Reading and writing have much to do with our emotional life. They remove it from the immediacy of drive, hope, pain, and disappointment and give it its own space: human striving, desire, pleasure. They are associated with an infinity of qualifiers, names, and phrases. With language, feelings are given a means for externalizing, and they are stabilized. Expectations diversify from there. Structural characteristics of the context that makes language necessary simultaneously mark the very object of the self- constitutive experience of loving and being loved. There are many literary and visual testimonies to how the erotic was constituted as a realm of its own: From Gilgamesh, the Song of Solomon, Kama Sutra, Ovid's Art of Love, through Canterbury Tales and the Decameron, to the erotic literature of 18th and 19th century Europe, down to the many current romance novels and handbooks on lovemaking. No matter which of them is examined, one inference becomes clear: the pragmatic context of the continuous human self-constitution effects changes in the way people are attracted to each other. Love and integration of sexual experiences, in the manifold of acts through which hominids move from the self-perpetuation drive to new levels of expectation and new intensities of their relations, is also pragmatically conditioned.
Writing, as a practical experience of human self-constitution, is conducive to relations between male and female that are different from random or selective mating. It is bound to continue along a time sequence severed from the natural cycle of mating, reshaped into the marriage contract and the family alliance. Literacy, as a particular practical experience of language, regulates the sexual, as it regulates, in a variety of forms, all other aspects of human interaction. In the literate erotic experience, expectations pertinent to the pragmatics of a society in search of alternative means of survival evolve into norms. The inherited experience of female-male relations, affected through the experience of rituals, myths, and religion, is condensed in literacy. Encoding hierarchy, some languages place women in a secondary position. There is almost no language in which this does not happen. "Many men and women" is in Arabic ("rijaalan kafiiran wa-nisaa'aa") literally "men many women." In Japan, women speak a Japanese reserved to their sex alone. In the English wedding ceremony, the woman had to repeat that she would "love, honor, and obey" the husband. To this day, Orthodox Jewish men give thanks to God that He did "not make me a woman."

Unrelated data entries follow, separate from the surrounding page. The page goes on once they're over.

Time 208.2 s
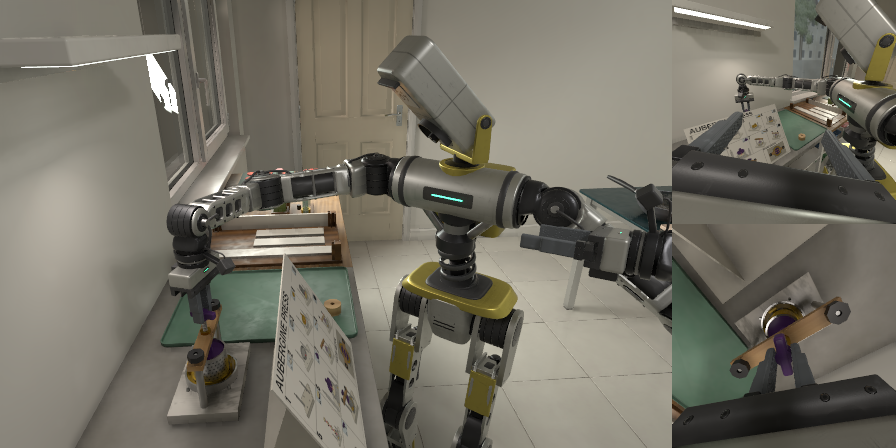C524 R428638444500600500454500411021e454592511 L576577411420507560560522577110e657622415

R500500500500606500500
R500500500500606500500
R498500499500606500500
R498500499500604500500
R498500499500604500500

With the demise of literacy, the sexual experience gets divorced from procreation. Statistics of survival in the past world of limited available resources, of natural catastrophes, of disease, etc., cease to play any role in the illiterate sex encounters. Sexuality becomes a diversified human experience, subject to divisions, mediations, and definitely to the influence of the general dynamics of the world today. As markets become part of the global economy, so does sexuality, in the sense that it allows for experiences which, in limited communities and within prescribed forms of ceremony (religious, especially), were simply not possible. From the earliest testimony regarding sexual awareness up to the present, everything one can imagine in respect to sex has been tried. So often placed under the veil of secrecy and mystery, sex is no less frequently and vividly, to say the least, depicted. Yet a rhetorical question deserves to be raised: Does anyone know everything about sex?